ECLI:NL:RBROT:2021:8902

Rechtbank Rotterdam

Datum uitspraak
31 augustus 2021
Publicatiedatum
13 september 2021
Zaaknummer
9377002 VV EXPL 21-343
Instantie
Rechtbank Rotterdam
Type
Uitspraak
Procedures
  • Kort geding
Rechters
Vindplaatsen
  • Rechtspraak.nl
AI samenvatting door LexboostAutomatisch gegenereerd

Kort geding over nakoming relatiebeding tussen A2B-online Container B.V. en voormalig werknemer

In deze zaak heeft de kantonrechter van de Rechtbank Rotterdam op 31 augustus 2021 uitspraak gedaan in een kort geding tussen A2B-online Container B.V. en een voormalig werknemer, aangeduid als [gedaagde]. De procedure betreft de nakoming van een relatiebeding dat de werknemer had ondertekend bij zijn arbeidsovereenkomst. De werknemer was van 8 januari 2018 tot 1 augustus 2021 in dienst bij A2B-online en heeft zijn arbeidsovereenkomst opgezegd om bij een concurrent, Samskip, in dienst te treden. A2B-online vordert dat de werknemer zich houdt aan het relatiebeding, dat hem verbiedt om binnen twaalf maanden na beëindiging van het dienstverband contacten te onderhouden met relaties van A2B-online.

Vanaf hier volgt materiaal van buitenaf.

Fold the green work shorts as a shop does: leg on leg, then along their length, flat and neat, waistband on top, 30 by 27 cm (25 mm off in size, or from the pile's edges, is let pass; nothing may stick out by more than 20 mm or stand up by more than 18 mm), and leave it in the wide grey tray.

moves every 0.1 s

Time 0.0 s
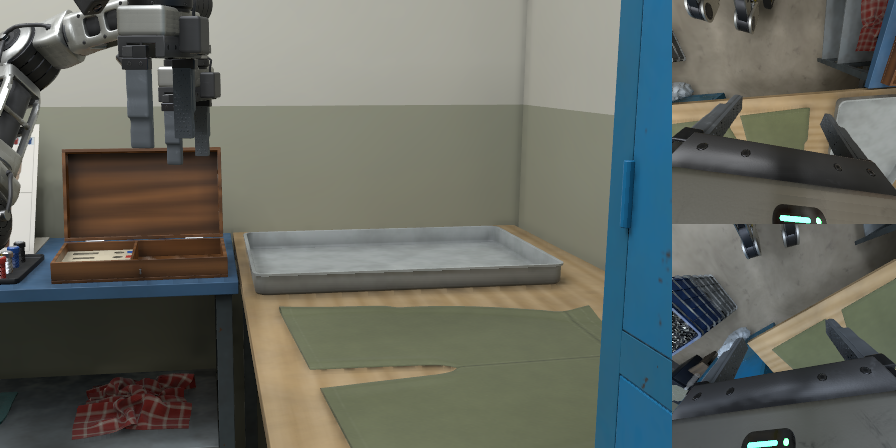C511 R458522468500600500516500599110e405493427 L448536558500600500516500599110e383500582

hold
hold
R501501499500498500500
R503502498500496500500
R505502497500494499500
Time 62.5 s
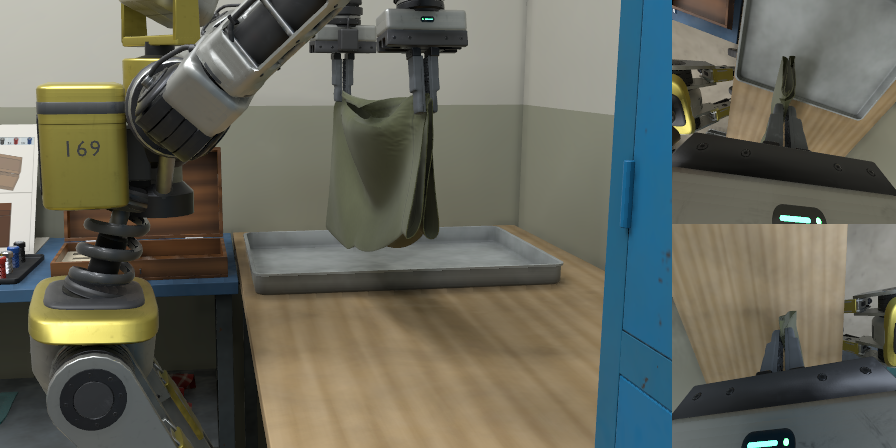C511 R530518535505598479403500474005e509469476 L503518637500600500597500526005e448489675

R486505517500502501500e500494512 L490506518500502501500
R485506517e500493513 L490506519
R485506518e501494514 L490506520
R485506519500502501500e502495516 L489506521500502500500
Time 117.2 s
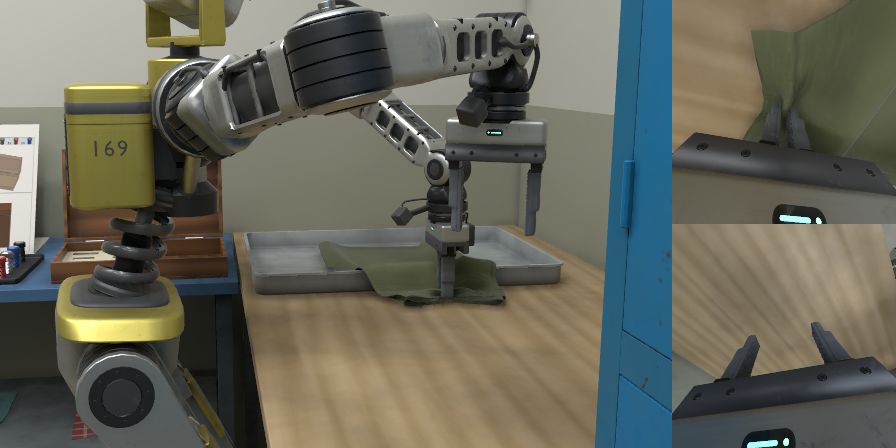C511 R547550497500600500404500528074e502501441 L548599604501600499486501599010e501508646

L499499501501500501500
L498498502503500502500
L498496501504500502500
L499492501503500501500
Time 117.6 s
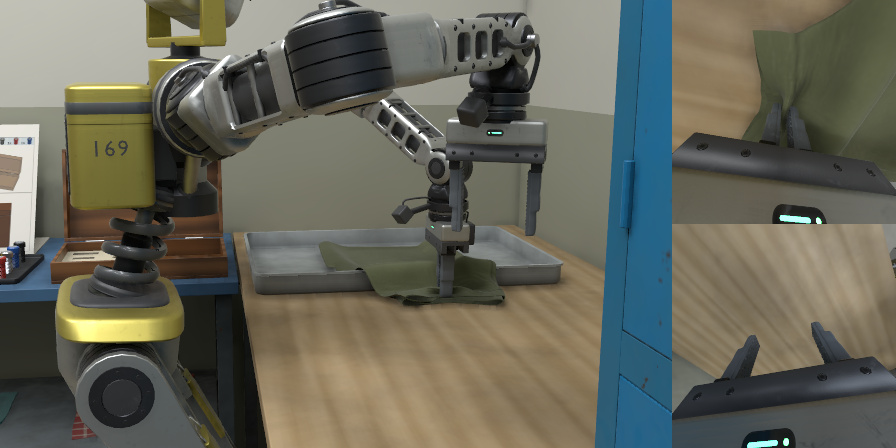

De kantonrechter heeft vastgesteld dat het relatiebeding duidelijk is geformuleerd en dat het ook gemeenschappelijke relaties met Samskip omvat. De werknemer heeft verweer gevoerd en betoogd dat het relatiebeding onbillijk is en dat hij hierdoor in zijn werkzaamheden wordt beperkt. De kantonrechter heeft echter geoordeeld dat het belang van A2B-online bij het handhaven van het relatiebeding zwaarder weegt dan het belang van de werknemer. De vordering van A2B-online tot nakoming van het relatiebeding is toegewezen, terwijl de vordering van de werknemer in reconventie is afgewezen. De kantonrechter heeft de werknemer ook veroordeeld in de proceskosten.

Uitspraak

RECHTBANK ROTTERDAM

zaaknummer: 9377002 VV EXPL 21-343
uitspraak: 31 augustus 2021
vonnis in kort geding van de kantonrechter, zitting houdende te Rotterdam,
in de zaak van:
de besloten vennootschap met beperkte aansprakelijkheid
A2B-online Container B.V.,
gevestigd te Waddinxveen,
eiseres,
gemachtigde: mr. E. van Otterloo,
tegen
[gedaagde] ,
wonende te [woonplaats gedaagde] ,
gedaagde,
gemachtigden: mr. I.M. Veerkamp en mr. L.M. de Jonge.
Partijen worden hierna aangeduid als ‘A2B-online’ en ‘ [gedaagde] ’.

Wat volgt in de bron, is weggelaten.